Message buffer is still spammed by arp movement logs hiding anything that might be useful. You should really think about just disabling that logging if those MACs are known:
https://docs.netgate.com/pfsense/en/latest/troubleshooting/logs-arp-moved.html

Can you upload the ifconfig output from that hardware?

DrAg0n141

@stephenw10 Files is uploaded.
I dont understand exactaly where i can disable the settings for that and why i have that messages.
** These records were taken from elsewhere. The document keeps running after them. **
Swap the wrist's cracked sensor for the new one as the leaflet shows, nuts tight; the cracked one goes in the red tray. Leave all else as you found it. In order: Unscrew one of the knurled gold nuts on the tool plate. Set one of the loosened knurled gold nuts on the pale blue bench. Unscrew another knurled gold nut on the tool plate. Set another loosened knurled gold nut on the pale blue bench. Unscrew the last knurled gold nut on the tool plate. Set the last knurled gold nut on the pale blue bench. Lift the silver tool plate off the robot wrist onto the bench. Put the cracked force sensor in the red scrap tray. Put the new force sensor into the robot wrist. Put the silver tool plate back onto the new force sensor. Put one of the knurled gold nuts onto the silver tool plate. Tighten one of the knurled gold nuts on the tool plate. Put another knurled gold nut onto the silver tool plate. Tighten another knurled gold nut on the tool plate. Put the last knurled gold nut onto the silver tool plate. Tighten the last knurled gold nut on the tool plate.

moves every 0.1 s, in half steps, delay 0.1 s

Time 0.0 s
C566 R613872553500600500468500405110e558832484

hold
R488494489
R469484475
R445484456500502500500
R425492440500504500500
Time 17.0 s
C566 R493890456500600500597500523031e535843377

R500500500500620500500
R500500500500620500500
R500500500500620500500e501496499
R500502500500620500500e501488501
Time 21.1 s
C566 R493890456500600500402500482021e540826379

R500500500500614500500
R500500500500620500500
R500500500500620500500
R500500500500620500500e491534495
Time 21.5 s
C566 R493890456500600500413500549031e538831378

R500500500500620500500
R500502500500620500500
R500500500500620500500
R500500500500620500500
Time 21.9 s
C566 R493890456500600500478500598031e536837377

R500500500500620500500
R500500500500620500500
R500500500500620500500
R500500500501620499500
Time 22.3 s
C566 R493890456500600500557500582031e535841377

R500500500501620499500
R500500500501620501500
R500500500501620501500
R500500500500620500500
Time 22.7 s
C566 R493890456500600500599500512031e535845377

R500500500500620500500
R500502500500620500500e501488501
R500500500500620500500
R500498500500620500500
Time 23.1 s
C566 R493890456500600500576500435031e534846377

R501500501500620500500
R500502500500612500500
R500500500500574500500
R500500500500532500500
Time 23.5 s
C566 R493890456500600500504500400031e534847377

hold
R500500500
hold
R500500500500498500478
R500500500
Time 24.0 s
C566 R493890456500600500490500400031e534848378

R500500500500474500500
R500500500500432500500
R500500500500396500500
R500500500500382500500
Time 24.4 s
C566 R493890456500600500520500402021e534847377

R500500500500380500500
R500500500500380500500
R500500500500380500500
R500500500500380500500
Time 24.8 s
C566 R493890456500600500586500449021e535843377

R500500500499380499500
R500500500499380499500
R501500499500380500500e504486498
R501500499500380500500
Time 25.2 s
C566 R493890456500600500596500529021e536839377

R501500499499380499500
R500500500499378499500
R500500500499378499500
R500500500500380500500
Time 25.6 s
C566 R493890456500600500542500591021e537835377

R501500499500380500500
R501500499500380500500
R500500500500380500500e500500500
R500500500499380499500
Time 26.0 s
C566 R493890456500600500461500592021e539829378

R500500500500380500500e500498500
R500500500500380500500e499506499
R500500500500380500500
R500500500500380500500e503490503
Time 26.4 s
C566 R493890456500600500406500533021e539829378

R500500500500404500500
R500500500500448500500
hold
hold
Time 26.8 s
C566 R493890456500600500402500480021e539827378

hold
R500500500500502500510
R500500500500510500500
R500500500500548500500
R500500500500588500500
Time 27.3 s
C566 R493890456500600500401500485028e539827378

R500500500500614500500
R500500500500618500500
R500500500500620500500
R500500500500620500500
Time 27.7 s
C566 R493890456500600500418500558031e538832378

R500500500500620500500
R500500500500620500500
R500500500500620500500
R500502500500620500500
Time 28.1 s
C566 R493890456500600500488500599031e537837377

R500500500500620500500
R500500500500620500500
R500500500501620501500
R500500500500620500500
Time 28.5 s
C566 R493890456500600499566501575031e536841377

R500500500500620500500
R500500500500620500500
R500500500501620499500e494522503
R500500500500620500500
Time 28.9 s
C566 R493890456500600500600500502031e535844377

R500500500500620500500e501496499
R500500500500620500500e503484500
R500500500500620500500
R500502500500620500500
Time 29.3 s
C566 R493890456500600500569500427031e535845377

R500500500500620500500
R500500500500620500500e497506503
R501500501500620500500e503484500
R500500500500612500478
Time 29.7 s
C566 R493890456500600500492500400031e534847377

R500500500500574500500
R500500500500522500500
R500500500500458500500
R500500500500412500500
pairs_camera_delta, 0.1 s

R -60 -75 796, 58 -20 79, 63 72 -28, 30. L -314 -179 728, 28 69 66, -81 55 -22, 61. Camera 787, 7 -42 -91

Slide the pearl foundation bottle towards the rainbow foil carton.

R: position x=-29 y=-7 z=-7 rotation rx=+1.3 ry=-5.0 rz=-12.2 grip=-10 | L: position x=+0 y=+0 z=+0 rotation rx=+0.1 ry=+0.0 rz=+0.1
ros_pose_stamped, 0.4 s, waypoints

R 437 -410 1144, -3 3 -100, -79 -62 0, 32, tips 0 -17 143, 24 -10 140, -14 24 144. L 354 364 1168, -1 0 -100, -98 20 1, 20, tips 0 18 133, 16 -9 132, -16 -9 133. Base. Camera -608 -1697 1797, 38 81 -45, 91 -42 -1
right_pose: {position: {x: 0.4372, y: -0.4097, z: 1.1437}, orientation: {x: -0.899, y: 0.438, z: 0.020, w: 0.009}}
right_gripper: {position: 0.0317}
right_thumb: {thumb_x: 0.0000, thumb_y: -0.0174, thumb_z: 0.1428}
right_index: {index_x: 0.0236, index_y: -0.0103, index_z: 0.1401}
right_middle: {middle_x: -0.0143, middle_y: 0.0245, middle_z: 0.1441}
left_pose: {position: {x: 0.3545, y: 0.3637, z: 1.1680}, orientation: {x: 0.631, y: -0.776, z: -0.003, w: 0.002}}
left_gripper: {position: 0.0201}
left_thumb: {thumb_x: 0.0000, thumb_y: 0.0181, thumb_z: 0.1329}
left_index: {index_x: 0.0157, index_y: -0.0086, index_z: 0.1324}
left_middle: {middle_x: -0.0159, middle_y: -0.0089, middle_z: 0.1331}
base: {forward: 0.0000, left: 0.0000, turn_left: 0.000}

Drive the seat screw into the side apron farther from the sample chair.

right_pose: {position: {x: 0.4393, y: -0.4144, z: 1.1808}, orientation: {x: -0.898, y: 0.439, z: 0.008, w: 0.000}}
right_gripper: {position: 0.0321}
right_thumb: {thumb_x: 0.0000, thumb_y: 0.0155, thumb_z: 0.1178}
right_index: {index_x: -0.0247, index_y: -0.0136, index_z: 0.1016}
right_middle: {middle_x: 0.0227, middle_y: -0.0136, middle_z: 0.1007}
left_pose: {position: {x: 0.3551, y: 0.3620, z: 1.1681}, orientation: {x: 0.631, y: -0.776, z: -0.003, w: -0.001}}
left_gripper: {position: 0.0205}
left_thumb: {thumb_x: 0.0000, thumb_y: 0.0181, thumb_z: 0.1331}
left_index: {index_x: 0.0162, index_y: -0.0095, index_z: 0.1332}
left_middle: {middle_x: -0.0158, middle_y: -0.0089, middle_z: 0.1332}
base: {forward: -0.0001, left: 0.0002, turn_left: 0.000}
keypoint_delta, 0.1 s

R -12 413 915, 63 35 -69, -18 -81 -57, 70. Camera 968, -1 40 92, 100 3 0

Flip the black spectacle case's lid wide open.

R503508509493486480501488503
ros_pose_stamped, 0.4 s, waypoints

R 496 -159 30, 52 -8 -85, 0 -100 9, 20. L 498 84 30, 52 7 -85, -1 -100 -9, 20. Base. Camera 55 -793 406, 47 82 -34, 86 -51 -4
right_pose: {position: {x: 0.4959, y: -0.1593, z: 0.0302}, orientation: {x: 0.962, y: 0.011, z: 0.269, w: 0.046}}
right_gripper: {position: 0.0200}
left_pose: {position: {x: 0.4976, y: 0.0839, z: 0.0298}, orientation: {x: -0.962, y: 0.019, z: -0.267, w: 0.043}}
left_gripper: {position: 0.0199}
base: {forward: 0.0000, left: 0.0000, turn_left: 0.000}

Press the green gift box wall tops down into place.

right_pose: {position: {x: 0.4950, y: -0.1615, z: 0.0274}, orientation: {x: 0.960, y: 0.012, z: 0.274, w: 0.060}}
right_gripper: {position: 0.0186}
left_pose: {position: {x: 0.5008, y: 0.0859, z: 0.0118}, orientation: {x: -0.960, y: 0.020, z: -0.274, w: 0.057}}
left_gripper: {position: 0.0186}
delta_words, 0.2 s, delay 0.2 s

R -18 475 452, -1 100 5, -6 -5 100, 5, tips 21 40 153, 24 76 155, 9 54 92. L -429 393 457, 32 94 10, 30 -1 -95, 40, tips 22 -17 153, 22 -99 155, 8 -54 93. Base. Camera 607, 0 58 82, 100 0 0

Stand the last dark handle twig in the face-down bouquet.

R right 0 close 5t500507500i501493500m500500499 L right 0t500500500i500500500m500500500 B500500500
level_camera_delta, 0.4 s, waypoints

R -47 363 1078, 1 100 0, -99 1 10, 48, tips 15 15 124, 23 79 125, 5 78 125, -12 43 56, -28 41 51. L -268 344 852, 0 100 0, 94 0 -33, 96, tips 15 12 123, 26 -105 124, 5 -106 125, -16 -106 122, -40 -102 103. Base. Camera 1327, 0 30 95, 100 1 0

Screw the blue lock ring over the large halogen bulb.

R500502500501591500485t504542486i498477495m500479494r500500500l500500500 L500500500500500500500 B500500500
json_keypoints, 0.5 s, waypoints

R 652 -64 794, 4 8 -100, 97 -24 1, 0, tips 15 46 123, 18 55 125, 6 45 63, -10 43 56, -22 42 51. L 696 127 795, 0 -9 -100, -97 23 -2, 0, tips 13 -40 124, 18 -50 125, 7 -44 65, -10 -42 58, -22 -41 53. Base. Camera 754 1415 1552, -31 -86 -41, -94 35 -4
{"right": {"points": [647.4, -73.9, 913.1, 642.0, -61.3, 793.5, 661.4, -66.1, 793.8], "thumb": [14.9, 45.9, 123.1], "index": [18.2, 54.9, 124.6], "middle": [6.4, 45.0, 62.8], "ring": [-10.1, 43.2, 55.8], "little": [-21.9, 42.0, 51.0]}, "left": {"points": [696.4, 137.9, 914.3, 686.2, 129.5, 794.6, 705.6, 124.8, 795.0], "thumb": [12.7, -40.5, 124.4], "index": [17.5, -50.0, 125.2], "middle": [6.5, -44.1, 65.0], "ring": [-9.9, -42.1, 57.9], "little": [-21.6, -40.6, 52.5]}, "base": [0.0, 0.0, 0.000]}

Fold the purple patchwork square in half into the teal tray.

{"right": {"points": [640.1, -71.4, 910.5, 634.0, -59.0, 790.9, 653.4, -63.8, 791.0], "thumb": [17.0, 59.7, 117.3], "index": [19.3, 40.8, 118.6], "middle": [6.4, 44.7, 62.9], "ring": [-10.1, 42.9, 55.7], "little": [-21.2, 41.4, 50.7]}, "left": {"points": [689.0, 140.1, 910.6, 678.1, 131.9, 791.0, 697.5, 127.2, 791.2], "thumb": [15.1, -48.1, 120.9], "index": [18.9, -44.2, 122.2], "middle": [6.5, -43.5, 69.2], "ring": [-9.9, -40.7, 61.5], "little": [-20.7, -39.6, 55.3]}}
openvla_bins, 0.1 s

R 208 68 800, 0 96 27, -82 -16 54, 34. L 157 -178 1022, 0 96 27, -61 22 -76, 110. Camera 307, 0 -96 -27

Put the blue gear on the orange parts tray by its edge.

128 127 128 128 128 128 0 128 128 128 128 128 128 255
EDIT: Got it dont read the last line of the URL.

stephenw10

Hmm pretty much as before then. The only anomaly there is that one link in the lagg is not participating/active:

        laggport: igc0 flags=8<COLLECTING> state=1f<ACTIVITY,TIMEOUT,AGGREGATION,SYNC,COLLECTING>
                [(8000,7C-2B-E1-13-62-5B,01E6,8000,0001),
                 (FFFF,74-4D-28-07-F0-08,0007,00FF,0004)]

DrAg0n141

@stephenw10 I know that, i think the cable is broken. I have now set from SpeedShift to PowerD and since that no more crashes. Before the setting and the first crash in the morning i have a crash every hour.

stephenw10

Huh, well that's..... unexpected! There was some speculation that it could be a race condition between multiple processes accessing the same socket. Changing the CPU frequency could affect that.

DrAg0n141

Good morning,

i had another Crash in the morning now with powerd, then thats not the resolution for the crashes. I uploaded the logs bug i think the crash report is the same.